Turmoil in the sector results in not a single Indian IT company featuring on this year's list

Published: Sep 21, 2017 06:20:47 AM IST
Updated: Sep 20, 2017 03:26:48 PM IST

On hold: Economic trends and political factors have been a downer for the technology sector
Image: Rupak De Chowdhuri /Reuters


 
Indian information-technology (IT) companies have been a mainstay of the Fab 50 since we began the list in 2005—until this year. Some continue to churn out good results, but not one of them is performing well enough to make the list this time. That’s a reflection of the turmoil in the sector, which is roiled by economic and political factors ranging from tighter rules for work permits in the US, Singapore, Australia and New Zealand to the planned exit of the UK from the European Union.

A strong rupee and weak IT spending in industries such as retail aren’t helping either. Meanwhile, automation and digitisation are eliminating jobs and changing job descriptions across the sector, leading to a huge need for retraining.

India’s $154-billion IT industry—employing 3.9 million people—expects lower export growth of 7-8 percent this year, compared with 8.6 percent last year. Indian companies rely heavily on the US market, but growth there has slowed. Banking and financial services, big contributors to IT industry revenue, have seen tepid growth.

So for the first time it’s a no-show this year for India’s top five. They’ve each made the list multiple times: Tata Consultancy Services (8 years), Infosys (6), HCL Technologies (6), Wipro (5), and Tech Mahindra (3). Even Satyam Computer Services cracked the list twice before it was felled by the largest fraud in Indian corporate history and sold to Tech Mahindra in 2009.

In the past year, TCS—India’s largest IT company—saw 6 percent revenue growth to $18 billion while net profits also grew by 6 percent to nearly $4 billion. Infosys, the second-largest, recorded a 4 percent rise in net profits. Wipro saw a 7 percent drop in net profits while Tech Mahindra experienced an 8.2 percent dip.

HCL Tech performed the best—registering 13 percent growth both in revenue and net profits—but the showing wasn’t strong enough to return it to the list this year. “This period of lower revenue growth has been playing out over four years—the growth was 14 percent in fiscal 2014 and it’s 9 percent this year,” says Ashish Chopra, research analyst at Mumbai’s Motilal Oswal. “Cloud, digital and automation technologies are allowing clients to optimise their IT budgets for existing work.”

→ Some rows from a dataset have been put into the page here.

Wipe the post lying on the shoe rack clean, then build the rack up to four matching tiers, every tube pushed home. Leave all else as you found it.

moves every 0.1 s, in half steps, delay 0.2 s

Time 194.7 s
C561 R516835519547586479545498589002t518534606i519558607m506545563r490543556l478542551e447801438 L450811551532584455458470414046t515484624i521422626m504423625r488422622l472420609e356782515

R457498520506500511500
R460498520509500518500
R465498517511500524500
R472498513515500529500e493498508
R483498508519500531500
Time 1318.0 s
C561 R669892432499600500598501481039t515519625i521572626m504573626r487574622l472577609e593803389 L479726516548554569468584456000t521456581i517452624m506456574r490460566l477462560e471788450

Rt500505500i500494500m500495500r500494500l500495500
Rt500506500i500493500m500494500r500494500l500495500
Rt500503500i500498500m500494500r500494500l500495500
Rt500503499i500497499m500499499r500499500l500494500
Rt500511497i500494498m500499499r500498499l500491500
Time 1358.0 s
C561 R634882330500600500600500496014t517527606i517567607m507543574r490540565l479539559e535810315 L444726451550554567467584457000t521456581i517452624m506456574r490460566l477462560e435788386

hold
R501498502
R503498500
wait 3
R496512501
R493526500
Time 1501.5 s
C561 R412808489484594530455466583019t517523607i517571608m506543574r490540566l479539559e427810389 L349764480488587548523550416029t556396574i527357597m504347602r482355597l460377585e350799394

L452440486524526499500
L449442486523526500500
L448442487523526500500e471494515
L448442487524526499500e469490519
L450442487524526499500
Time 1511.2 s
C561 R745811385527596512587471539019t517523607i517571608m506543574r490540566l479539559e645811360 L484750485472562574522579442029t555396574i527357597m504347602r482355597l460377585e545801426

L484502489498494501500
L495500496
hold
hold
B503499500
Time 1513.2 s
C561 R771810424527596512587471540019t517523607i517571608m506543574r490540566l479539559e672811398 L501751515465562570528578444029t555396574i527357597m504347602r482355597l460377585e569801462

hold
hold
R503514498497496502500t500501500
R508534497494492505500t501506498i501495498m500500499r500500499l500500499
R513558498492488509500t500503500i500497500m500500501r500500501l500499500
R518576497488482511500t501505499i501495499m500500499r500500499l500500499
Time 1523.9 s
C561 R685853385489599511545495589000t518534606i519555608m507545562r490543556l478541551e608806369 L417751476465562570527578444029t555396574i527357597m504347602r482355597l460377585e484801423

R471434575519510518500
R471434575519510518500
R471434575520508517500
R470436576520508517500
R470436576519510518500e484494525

In fact, TCS, Infosys and Tech Mahindra all saw a net reduction in their workforces for the quarter ended June 30. Analysts say this kind of shake-up is nothing new in the IT industry. But the magnitude is worrisome. IT industry body Nasscom projects that in three years, nearly a third of the workforce will be irrelevant and at least half of the remainder will need to be retrained.